The plain C version that uses error objects is almost identical:
int func0(struct Error **error) {
int num = random() % 5;
int res;
if(num == 0) {
res = func1(error);
} else if(num == 1) {
res = func2(error);
} else if(num == 2) {
res = func3(error);
} else if(num == 3) {
res = func4(error);
} else {
res = func5(error);
}
/* This is a no-op in this specific code but is here to simulate
* real code that would check the error and based on that
* do something. We must have a branch on the error condition,
* because that is what real world code would have as well.
*/
if(*error) {
return -1;
}
return res;
}
The code for generating this code and running the measurements can be found in this Github repo.
Results
We do not care so much about how long the executables take to run, only which one of them runs faster. Thus we generate output results that look like this (Ubuntu 16/10, GCC 6.2, Intel i7-3770):
CCeCCCCCCC
CCCCCCccec
eEcCCCeECE
cceEEeECCe
EEEcEEEeCE
EEEEEeccEE
EEEEEEEEEE
EEEEEEEEEE
EEEEEEEEEE
EEEEEEEEEE
In this diagram C means that plain C error codes are faster and E that exceptions are faster for that particular pair of parameters. For easier reading all cases where error codes win have been given a red background color. Each row represents a different number of functions. The top row has 50 functions (call depth of 16) and each row adds 50 so the bottommost row has 500 functions.

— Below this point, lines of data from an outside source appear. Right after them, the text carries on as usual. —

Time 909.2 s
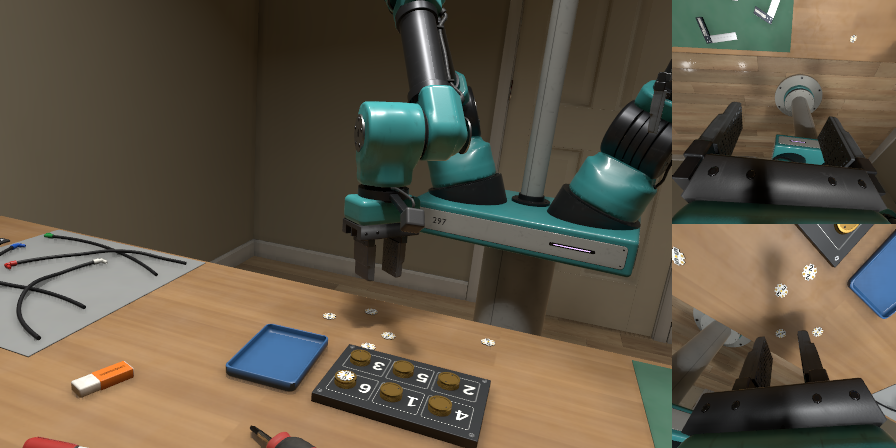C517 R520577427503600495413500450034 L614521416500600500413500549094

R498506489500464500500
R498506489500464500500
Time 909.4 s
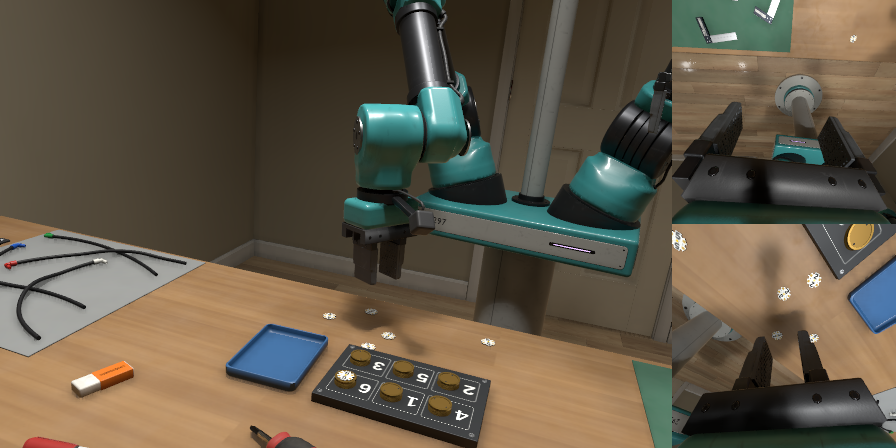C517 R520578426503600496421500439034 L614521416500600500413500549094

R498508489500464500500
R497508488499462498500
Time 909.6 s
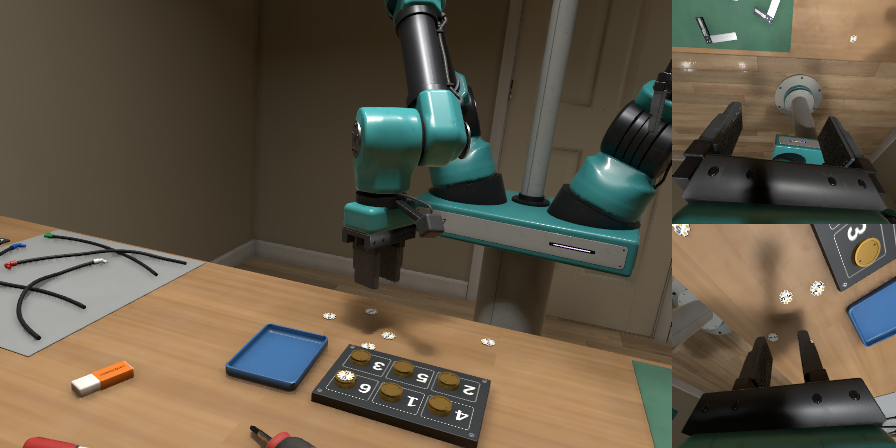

The columns represent different error rates. The leftmost column has 0% errors, the next one has 1% and so on. A capital letter means that the runtime difference was bigger than 10%. Each executable was executed five times and the fastest run was taken in each case. Full results look like the following:
GCC 6.2 Clang 3.8.1 Clang 4.0 trunk
CCeCCCCCCC EecCcCcCcC ECcECcEeCC
CCCCCCccec CceEEeEcEC EEeEECEcCC
eEcCCCeECE EEEEEECEeE EEEECECeCC
cceEEeECCe EcEeEECEEE EEEEceeEeC
EEEcEEEeCE EEEeEEEEEe EEEEEEEEEE
EEEEEeccEE EEEEEEEEEE EEEEEEEEEE
EEEEEEEEEE EEEEEEEEEE EEEEEEEEEE
EEEEEEEEEE EEEEEEEEEE EEEEEEEEEE
EEEEEEEEEE EEEEEEEEEE EEEEEEEEEE
EEEEEEEEEE EEEEEEEEEE EEEEEEEEEE
Immediately we see that once the stack depth grows above a certain size (here 200/3 = 66), exceptions are always faster. This is not very interesting, because call stacks are usually not this deep (enterprise Java notwithstanding). For lower depths there is a lot of noise, especially for GCC. However we can see that for small error rates exceptions are sometimes faster, especially for Clang. Because of the noise we redid the measurements several times. This changed the individual measurements but produced the same overall shape where small errors seem to be faster with exceptions but as the error rate grows error codes become faster.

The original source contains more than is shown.